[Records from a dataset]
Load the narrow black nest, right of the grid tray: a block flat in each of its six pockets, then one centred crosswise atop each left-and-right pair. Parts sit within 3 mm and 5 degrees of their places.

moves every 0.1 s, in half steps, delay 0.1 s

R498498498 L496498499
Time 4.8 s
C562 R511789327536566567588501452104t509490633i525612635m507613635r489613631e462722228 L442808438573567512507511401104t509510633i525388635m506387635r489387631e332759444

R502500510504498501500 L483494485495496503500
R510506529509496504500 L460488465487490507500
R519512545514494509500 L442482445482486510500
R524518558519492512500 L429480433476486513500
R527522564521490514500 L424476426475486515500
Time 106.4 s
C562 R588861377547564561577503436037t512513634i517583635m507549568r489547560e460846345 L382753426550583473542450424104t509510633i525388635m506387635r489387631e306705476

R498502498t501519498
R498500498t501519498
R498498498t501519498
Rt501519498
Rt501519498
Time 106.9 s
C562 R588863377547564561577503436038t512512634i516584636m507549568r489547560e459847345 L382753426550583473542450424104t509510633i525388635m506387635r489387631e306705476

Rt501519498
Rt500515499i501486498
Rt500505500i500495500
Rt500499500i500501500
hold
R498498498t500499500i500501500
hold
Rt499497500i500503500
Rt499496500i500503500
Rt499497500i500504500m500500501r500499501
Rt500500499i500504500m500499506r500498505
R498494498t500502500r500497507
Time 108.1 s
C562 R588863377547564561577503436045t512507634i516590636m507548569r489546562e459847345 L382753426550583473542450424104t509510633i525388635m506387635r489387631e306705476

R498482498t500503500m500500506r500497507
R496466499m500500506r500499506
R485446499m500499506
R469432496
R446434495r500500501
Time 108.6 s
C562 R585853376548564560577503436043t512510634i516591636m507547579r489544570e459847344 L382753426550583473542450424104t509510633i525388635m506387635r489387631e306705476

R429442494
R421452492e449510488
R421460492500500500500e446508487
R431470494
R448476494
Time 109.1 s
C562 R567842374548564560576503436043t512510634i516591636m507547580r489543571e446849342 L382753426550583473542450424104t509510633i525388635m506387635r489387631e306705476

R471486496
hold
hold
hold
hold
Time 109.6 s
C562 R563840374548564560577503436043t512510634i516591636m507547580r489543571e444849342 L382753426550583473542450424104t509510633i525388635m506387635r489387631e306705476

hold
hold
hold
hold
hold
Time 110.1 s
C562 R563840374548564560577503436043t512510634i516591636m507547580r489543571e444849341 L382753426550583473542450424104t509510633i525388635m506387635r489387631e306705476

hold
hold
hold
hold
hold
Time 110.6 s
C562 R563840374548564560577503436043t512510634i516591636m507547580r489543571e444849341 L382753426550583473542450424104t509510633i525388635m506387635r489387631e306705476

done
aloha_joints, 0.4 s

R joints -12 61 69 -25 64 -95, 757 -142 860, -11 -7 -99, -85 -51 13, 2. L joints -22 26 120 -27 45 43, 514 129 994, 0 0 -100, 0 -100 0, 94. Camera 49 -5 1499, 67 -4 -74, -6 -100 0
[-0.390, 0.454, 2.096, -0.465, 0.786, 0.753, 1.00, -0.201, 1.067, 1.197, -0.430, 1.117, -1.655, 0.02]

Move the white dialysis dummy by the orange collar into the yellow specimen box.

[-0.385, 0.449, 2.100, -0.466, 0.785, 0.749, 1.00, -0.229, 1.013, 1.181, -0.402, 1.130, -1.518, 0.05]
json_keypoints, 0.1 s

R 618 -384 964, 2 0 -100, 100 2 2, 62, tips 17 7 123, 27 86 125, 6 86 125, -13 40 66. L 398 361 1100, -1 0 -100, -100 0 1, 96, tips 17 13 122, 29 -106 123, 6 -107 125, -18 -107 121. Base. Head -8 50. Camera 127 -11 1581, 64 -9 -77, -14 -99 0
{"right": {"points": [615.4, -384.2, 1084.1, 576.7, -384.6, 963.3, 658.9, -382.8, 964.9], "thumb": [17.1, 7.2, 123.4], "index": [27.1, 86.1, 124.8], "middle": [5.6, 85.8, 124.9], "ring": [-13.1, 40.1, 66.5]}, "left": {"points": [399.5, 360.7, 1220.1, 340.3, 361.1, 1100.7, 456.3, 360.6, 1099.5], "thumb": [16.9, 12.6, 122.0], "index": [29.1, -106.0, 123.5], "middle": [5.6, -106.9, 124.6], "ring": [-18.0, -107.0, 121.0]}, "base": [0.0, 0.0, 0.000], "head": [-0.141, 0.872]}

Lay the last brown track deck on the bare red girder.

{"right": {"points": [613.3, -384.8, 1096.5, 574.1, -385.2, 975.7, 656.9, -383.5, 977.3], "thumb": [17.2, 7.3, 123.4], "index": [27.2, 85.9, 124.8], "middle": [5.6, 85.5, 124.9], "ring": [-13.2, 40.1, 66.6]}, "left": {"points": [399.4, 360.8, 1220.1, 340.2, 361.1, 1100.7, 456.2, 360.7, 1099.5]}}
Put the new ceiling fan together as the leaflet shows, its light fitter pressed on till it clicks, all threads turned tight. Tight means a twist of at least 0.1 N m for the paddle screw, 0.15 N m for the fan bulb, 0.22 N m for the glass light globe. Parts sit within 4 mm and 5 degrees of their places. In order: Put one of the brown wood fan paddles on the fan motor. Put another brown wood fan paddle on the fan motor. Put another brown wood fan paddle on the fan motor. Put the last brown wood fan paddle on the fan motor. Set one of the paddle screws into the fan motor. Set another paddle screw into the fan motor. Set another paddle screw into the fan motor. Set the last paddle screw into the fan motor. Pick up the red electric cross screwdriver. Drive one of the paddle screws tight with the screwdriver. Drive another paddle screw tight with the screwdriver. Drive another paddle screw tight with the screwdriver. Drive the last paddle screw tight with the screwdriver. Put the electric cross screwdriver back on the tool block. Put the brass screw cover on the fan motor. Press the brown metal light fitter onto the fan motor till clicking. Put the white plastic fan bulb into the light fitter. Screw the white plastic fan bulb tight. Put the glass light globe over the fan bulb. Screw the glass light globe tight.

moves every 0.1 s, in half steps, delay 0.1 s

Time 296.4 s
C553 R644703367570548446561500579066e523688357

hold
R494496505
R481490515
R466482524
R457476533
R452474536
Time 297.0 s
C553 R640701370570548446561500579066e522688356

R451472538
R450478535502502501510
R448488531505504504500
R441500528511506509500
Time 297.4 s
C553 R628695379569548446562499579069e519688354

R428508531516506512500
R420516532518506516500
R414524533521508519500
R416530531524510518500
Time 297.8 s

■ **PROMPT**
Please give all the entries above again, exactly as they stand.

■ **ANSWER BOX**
Load the narrow black nest, right of the grid tray: a block flat in each of its six pockets, then one centred crosswise atop each left-and-right pair. Parts sit within 3 mm and 5 degrees of their places.

moves every 0.1 s, in half steps, delay 0.1 s

R498498498 L496498499
Time 4.8 s
C562 R511789327536566567588501452104t509490633i525612635m507613635r489613631e462722228 L442808438573567512507511401104t509510633i525388635m506387635r489387631e332759444

R502500510504498501500 L483494485495496503500
R510506529509496504500 L460488465487490507500
R519512545514494509500 L442482445482486510500
R524518558519492512500 L429480433476486513500
R527522564521490514500 L424476426475486515500
Time 106.4 s
C562 R588861377547564561577503436037t512513634i517583635m507549568r489547560e460846345 L382753426550583473542450424104t509510633i525388635m506387635r489387631e306705476

R498502498t501519498
R498500498t501519498
R498498498t501519498
Rt501519498
Rt501519498
Time 106.9 s
C562 R588863377547564561577503436038t512512634i516584636m507549568r489547560e459847345 L382753426550583473542450424104t509510633i525388635m506387635r489387631e306705476

Rt501519498
Rt500515499i501486498
Rt500505500i500495500
Rt500499500i500501500
hold
R498498498t500499500i500501500
hold
Rt499497500i500503500
Rt499496500i500503500
Rt499497500i500504500m500500501r500499501
Rt500500499i500504500m500499506r500498505
R498494498t500502500r500497507
Time 108.1 s
C562 R588863377547564561577503436045t512507634i516590636m507548569r489546562e459847345 L382753426550583473542450424104t509510633i525388635m506387635r489387631e306705476

R498482498t500503500m500500506r500497507
R496466499m500500506r500499506
R485446499m500499506
R469432496
R446434495r500500501
Time 108.6 s
C562 R585853376548564560577503436043t512510634i516591636m507547579r489544570e459847344 L382753426550583473542450424104t509510633i525388635m506387635r489387631e306705476

R429442494
R421452492e449510488
R421460492500500500500e446508487
R431470494
R448476494
Time 109.1 s
C562 R567842374548564560576503436043t512510634i516591636m507547580r489543571e446849342 L382753426550583473542450424104t509510633i525388635m506387635r489387631e306705476

R471486496
hold
hold
hold
hold
Time 109.6 s
C562 R563840374548564560577503436043t512510634i516591636m507547580r489543571e444849342 L382753426550583473542450424104t509510633i525388635m506387635r489387631e306705476

hold
hold
hold
hold
hold
Time 110.1 s
C562 R563840374548564560577503436043t512510634i516591636m507547580r489543571e444849341 L382753426550583473542450424104t509510633i525388635m506387635r489387631e306705476

hold
hold
hold
hold
hold
Time 110.6 s
C562 R563840374548564560577503436043t512510634i516591636m507547580r489543571e444849341 L382753426550583473542450424104t509510633i525388635m506387635r489387631e306705476

done
aloha_joints, 0.4 s

R joints -12 61 69 -25 64 -95, 757 -142 860, -11 -7 -99, -85 -51 13, 2. L joints -22 26 120 -27 45 43, 514 129 994, 0 0 -100, 0 -100 0, 94. Camera 49 -5 1499, 67 -4 -74, -6 -100 0
[-0.390, 0.454, 2.096, -0.465, 0.786, 0.753, 1.00, -0.201, 1.067, 1.197, -0.430, 1.117, -1.655, 0.02]

Move the white dialysis dummy by the orange collar into the yellow specimen box.

[-0.385, 0.449, 2.100, -0.466, 0.785, 0.749, 1.00, -0.229, 1.013, 1.181, -0.402, 1.130, -1.518, 0.05]
json_keypoints, 0.1 s

R 618 -384 964, 2 0 -100, 100 2 2, 62, tips 17 7 123, 27 86 125, 6 86 125, -13 40 66. L 398 361 1100, -1 0 -100, -100 0 1, 96, tips 17 13 122, 29 -106 123, 6 -107 125, -18 -107 121. Base. Head -8 50. Camera 127 -11 1581, 64 -9 -77, -14 -99 0
{"right": {"points": [615.4, -384.2, 1084.1, 576.7, -384.6, 963.3, 658.9, -382.8, 964.9], "thumb": [17.1, 7.2, 123.4], "index": [27.1, 86.1, 124.8], "middle": [5.6, 85.8, 124.9], "ring": [-13.1, 40.1, 66.5]}, "left": {"points": [399.5, 360.7, 1220.1, 340.3, 361.1, 1100.7, 456.3, 360.6, 1099.5], "thumb": [16.9, 12.6, 122.0], "index": [29.1, -106.0, 123.5], "middle": [5.6, -106.9, 124.6], "ring": [-18.0, -107.0, 121.0]}, "base": [0.0, 0.0, 0.000], "head": [-0.141, 0.872]}

Lay the last brown track deck on the bare red girder.

{"right": {"points": [613.3, -384.8, 1096.5, 574.1, -385.2, 975.7, 656.9, -383.5, 977.3], "thumb": [17.2, 7.3, 123.4], "index": [27.2, 85.9, 124.8], "middle": [5.6, 85.5, 124.9], "ring": [-13.2, 40.1, 66.6]}, "left": {"points": [399.4, 360.8, 1220.1, 340.2, 361.1, 1100.7, 456.2, 360.7, 1099.5]}}
Put the new ceiling fan together as the leaflet shows, its light fitter pressed on till it clicks, all threads turned tight. Tight means a twist of at least 0.1 N m for the paddle screw, 0.15 N m for the fan bulb, 0.22 N m for the glass light globe. Parts sit within 4 mm and 5 degrees of their places. In order: Put one of the brown wood fan paddles on the fan motor. Put another brown wood fan paddle on the fan motor. Put another brown wood fan paddle on the fan motor. Put the last brown wood fan paddle on the fan motor. Set one of the paddle screws into the fan motor. Set another paddle screw into the fan motor. Set another paddle screw into the fan motor. Set the last paddle screw into the fan motor. Pick up the red electric cross screwdriver. Drive one of the paddle screws tight with the screwdriver. Drive another paddle screw tight with the screwdriver. Drive another paddle screw tight with the screwdriver. Drive the last paddle screw tight with the screwdriver. Put the electric cross screwdriver back on the tool block. Put the brass screw cover on the fan motor. Press the brown metal light fitter onto the fan motor till clicking. Put the white plastic fan bulb into the light fitter. Screw the white plastic fan bulb tight. Put the glass light globe over the fan bulb. Screw the glass light globe tight.

moves every 0.1 s, in half steps, delay 0.1 s

Time 296.4 s
C553 R644703367570548446561500579066e523688357

hold
R494496505
R481490515
R466482524
R457476533
R452474536
Time 297.0 s
C553 R640701370570548446561500579066e522688356

R451472538
R450478535502502501510
R448488531505504504500
R441500528511506509500
Time 297.4 s
C553 R628695379569548446562499579069e519688354

R428508531516506512500
R420516532518506516500
R414524533521508519500
R416530531524510518500
Time 297.8 s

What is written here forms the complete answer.